I’ve written on this subject before how quick discounts within weeks and months of release are convincing more and more gamers to “just wait a little bit”, hurting those all important launch week numbers. It is a short sighted strategy that hurts over all profits. The AAA studios are in their ignorance releasing 60$ broken unfinished games, and within weeks or months offering the same game in a much better state for 30-40$.


Admittedly, You can’t charge 60$ for early access but you can for a 1.0 version. If CDPR had decided to launch with a Early Access price to 39.99 for early access, things would have gone drastically different.


Players everywhere would have still bought the game. They would have sold even MORE COPIES than projected, they would have avoided most if not all the refunds. Yes, obviously there would have been a 33% dip in initial sales from the discount. But, it would have been countered by avoiding almost all the controversy.

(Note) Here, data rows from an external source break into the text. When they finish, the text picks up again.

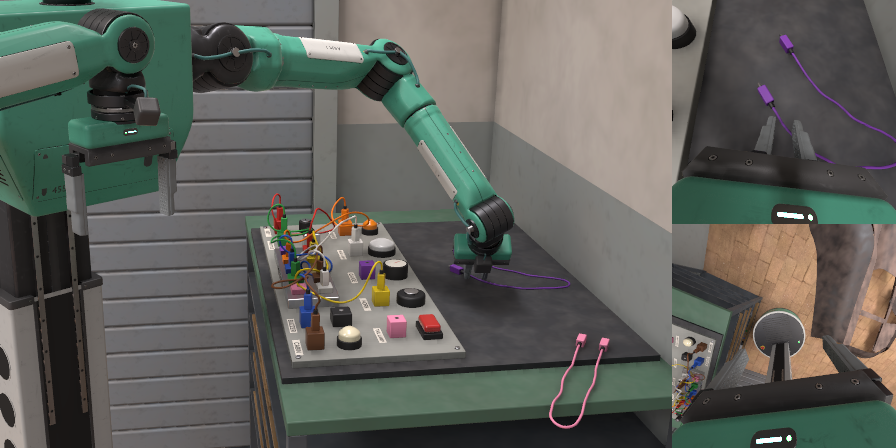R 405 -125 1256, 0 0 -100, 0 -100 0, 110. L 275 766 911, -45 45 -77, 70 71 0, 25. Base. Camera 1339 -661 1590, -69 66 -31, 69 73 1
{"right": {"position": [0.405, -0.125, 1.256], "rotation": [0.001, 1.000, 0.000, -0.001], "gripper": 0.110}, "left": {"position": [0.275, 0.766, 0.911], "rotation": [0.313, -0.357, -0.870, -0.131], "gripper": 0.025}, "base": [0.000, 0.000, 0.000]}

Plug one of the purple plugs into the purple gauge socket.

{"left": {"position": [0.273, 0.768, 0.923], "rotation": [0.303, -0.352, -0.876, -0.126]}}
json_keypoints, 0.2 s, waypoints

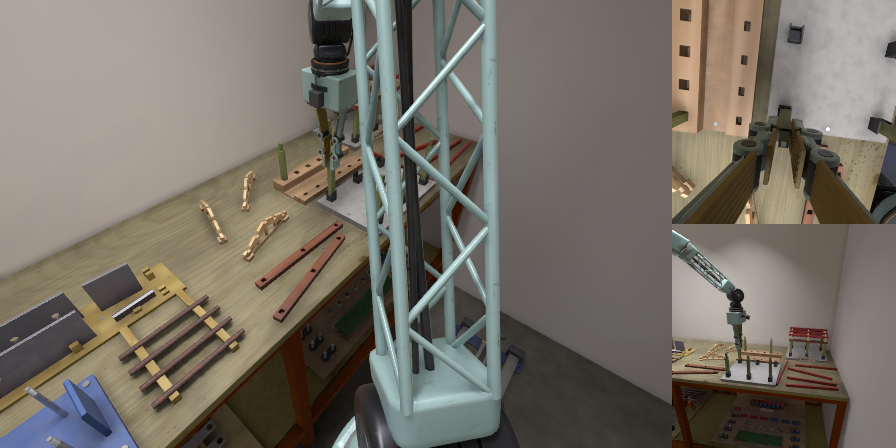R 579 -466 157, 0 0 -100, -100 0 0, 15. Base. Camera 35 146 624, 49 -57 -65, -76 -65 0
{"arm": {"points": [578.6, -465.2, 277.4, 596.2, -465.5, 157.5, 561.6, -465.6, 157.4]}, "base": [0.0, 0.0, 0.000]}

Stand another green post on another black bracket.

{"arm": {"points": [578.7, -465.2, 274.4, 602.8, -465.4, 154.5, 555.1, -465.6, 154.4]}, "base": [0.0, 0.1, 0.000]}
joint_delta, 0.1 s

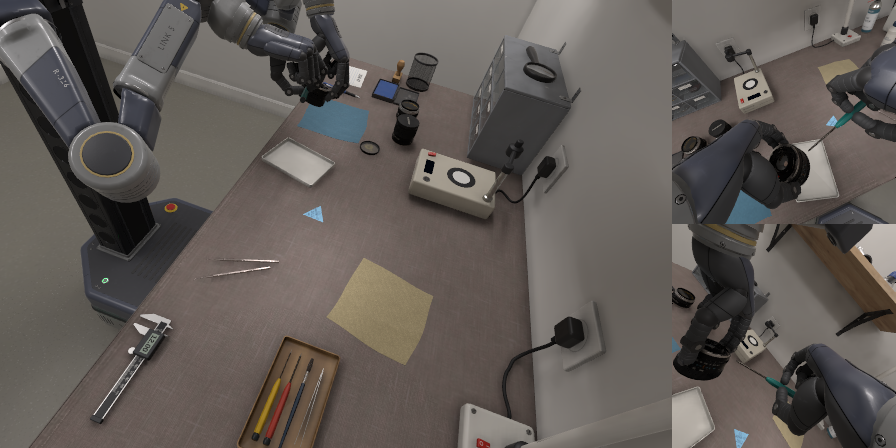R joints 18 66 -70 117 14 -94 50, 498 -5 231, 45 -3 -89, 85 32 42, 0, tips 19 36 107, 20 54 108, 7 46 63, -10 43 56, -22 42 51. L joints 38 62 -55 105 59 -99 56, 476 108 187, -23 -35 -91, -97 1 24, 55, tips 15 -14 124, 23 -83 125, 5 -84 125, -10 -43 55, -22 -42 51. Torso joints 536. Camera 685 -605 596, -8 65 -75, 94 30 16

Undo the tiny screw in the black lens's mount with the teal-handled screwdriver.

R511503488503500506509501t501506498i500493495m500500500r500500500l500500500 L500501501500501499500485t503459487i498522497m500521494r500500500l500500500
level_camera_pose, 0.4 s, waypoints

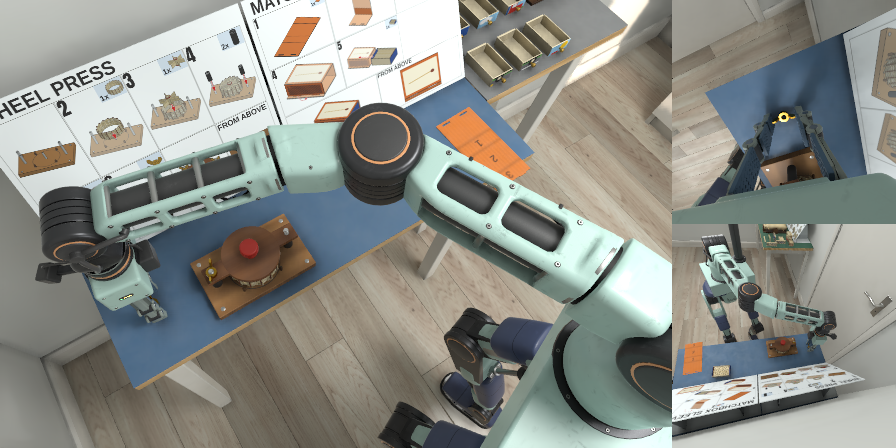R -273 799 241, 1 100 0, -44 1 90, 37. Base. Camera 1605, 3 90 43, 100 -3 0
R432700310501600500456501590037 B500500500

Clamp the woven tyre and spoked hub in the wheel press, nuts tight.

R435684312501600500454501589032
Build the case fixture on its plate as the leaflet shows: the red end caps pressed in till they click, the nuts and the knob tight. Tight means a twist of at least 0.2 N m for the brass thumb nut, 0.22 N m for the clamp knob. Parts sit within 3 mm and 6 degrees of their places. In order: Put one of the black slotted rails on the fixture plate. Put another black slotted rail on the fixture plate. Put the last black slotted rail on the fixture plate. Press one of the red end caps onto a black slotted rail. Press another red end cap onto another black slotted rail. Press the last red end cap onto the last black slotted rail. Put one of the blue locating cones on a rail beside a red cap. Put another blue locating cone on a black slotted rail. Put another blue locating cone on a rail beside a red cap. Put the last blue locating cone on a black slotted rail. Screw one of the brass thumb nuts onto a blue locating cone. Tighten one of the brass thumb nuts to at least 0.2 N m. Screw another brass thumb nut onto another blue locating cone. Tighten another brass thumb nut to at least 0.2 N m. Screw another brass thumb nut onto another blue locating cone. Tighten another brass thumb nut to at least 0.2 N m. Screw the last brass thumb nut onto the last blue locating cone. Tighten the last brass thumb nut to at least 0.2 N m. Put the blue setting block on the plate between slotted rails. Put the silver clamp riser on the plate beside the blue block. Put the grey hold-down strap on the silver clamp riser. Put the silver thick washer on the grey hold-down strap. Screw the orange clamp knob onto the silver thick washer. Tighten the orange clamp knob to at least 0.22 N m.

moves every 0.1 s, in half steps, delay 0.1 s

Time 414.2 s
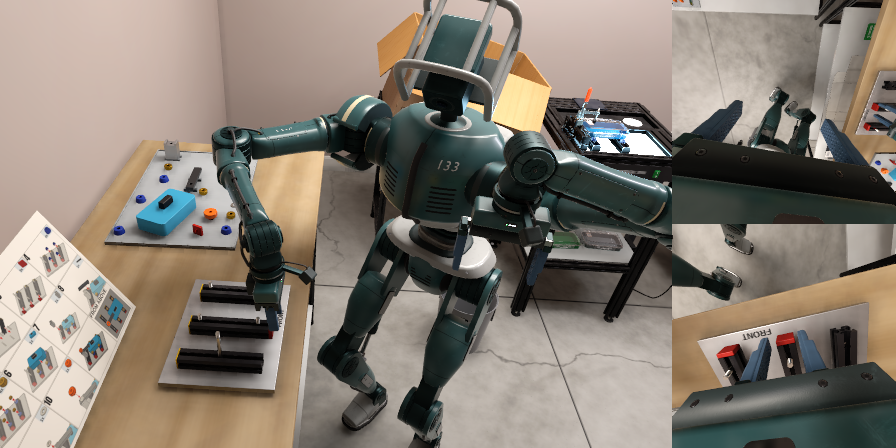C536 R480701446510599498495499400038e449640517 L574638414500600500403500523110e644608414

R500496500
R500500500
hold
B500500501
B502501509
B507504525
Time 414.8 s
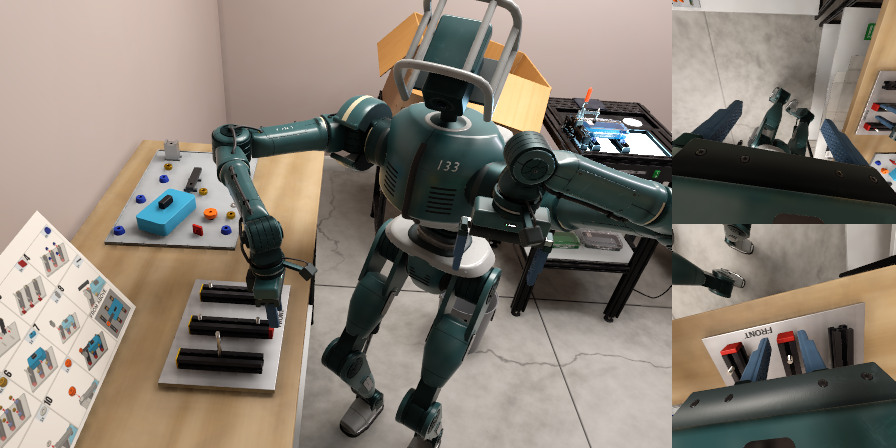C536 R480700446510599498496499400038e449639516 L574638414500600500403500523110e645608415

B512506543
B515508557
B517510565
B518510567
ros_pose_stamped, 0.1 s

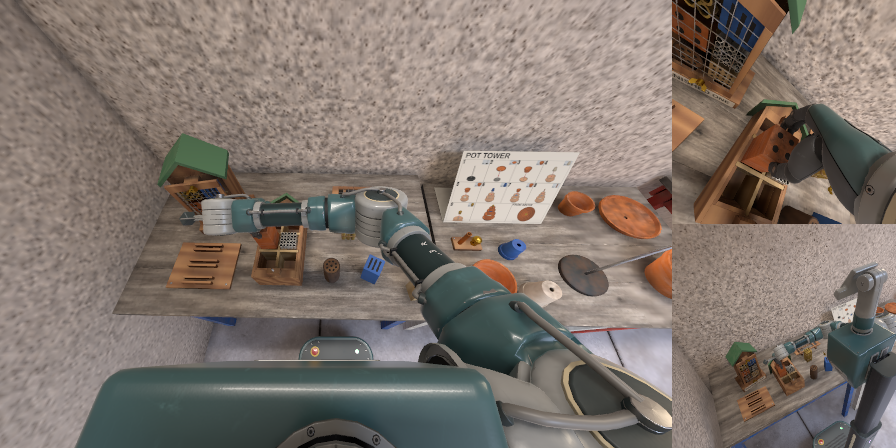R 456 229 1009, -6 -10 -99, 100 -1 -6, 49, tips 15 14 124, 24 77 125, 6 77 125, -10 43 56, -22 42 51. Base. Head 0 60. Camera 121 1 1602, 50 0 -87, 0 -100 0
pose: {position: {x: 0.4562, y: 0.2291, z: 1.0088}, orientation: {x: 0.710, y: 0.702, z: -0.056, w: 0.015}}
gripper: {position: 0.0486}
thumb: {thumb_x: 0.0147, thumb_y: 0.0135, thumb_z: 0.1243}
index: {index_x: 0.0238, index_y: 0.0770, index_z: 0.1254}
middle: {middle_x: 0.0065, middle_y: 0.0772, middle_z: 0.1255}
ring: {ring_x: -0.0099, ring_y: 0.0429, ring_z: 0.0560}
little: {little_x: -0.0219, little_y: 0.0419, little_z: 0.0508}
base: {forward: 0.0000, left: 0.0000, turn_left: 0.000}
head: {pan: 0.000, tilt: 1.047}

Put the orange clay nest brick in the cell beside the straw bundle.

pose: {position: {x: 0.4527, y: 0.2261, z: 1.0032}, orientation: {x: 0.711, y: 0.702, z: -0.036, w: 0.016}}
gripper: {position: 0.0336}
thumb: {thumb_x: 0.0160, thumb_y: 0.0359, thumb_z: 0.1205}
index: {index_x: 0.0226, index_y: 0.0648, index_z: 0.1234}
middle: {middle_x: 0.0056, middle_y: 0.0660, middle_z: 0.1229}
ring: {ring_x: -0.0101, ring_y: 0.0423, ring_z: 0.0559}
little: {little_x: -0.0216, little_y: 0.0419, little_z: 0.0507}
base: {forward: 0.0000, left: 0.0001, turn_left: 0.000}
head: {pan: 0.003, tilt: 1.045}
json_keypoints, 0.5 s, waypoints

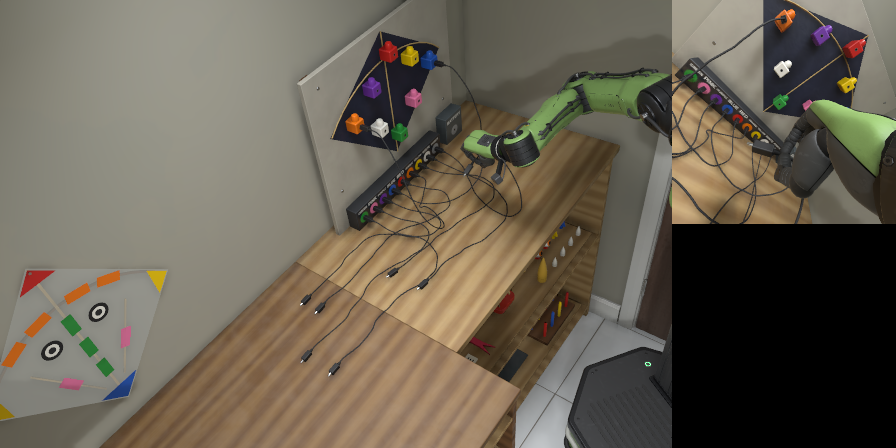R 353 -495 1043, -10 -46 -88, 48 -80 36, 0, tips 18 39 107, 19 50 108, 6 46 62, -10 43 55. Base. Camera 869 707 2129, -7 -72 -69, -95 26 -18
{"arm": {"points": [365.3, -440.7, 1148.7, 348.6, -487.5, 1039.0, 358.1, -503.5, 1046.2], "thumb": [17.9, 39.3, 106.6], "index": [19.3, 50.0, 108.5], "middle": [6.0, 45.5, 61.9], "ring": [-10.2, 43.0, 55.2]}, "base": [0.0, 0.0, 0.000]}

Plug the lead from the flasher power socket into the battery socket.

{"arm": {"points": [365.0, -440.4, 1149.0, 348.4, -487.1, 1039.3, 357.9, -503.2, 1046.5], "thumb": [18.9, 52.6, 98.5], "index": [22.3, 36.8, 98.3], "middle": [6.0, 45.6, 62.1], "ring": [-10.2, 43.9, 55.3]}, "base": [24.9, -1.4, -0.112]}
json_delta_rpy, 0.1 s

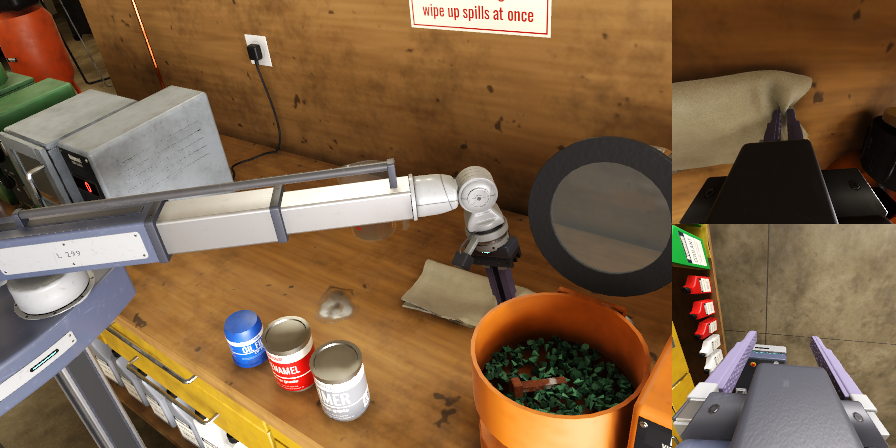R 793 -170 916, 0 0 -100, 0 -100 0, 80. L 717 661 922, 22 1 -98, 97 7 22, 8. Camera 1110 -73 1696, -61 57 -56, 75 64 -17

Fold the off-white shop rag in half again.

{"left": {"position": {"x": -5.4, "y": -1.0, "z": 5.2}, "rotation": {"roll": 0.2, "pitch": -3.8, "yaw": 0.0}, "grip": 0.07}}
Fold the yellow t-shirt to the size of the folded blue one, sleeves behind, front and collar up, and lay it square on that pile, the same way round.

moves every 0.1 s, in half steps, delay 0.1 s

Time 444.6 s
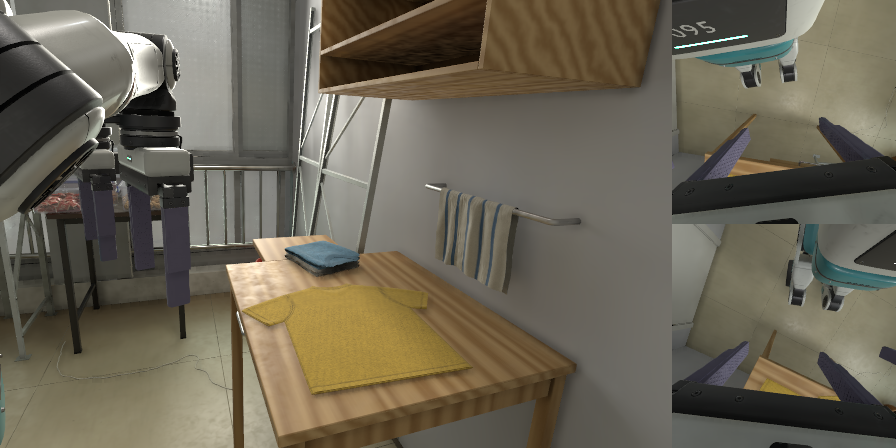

The important thing is would have saved their reputation, in addition to making lots of money. The game was projected to sell 16 million copies in the first 10 days, and it only did 13 million. That 3 million disparity includes refunds and all the gamers who held off because of what friends and reviewers were saying. Throw in the absence of the Playstation store? This could have been such a different story if they had just used those two magic words and been HONEST. The best part of early access is you reward your early adopters, and charge full price to those who wait, instead of the other way around. Just Imagine the inevitable backlash if and WHEN Cyberpunk 2077 recieves its first discount. Months down the road when you can first find Cyberpunk 2077 for 40$, players who didn't refund will feel cheated they paid 60$ for the unfinished version. Why punish your players who buy your product day one when you can reward them instead? It is a strategy that encourages early adoption instead of discourages it and I am just dumbfounded how these studio executives dont see it.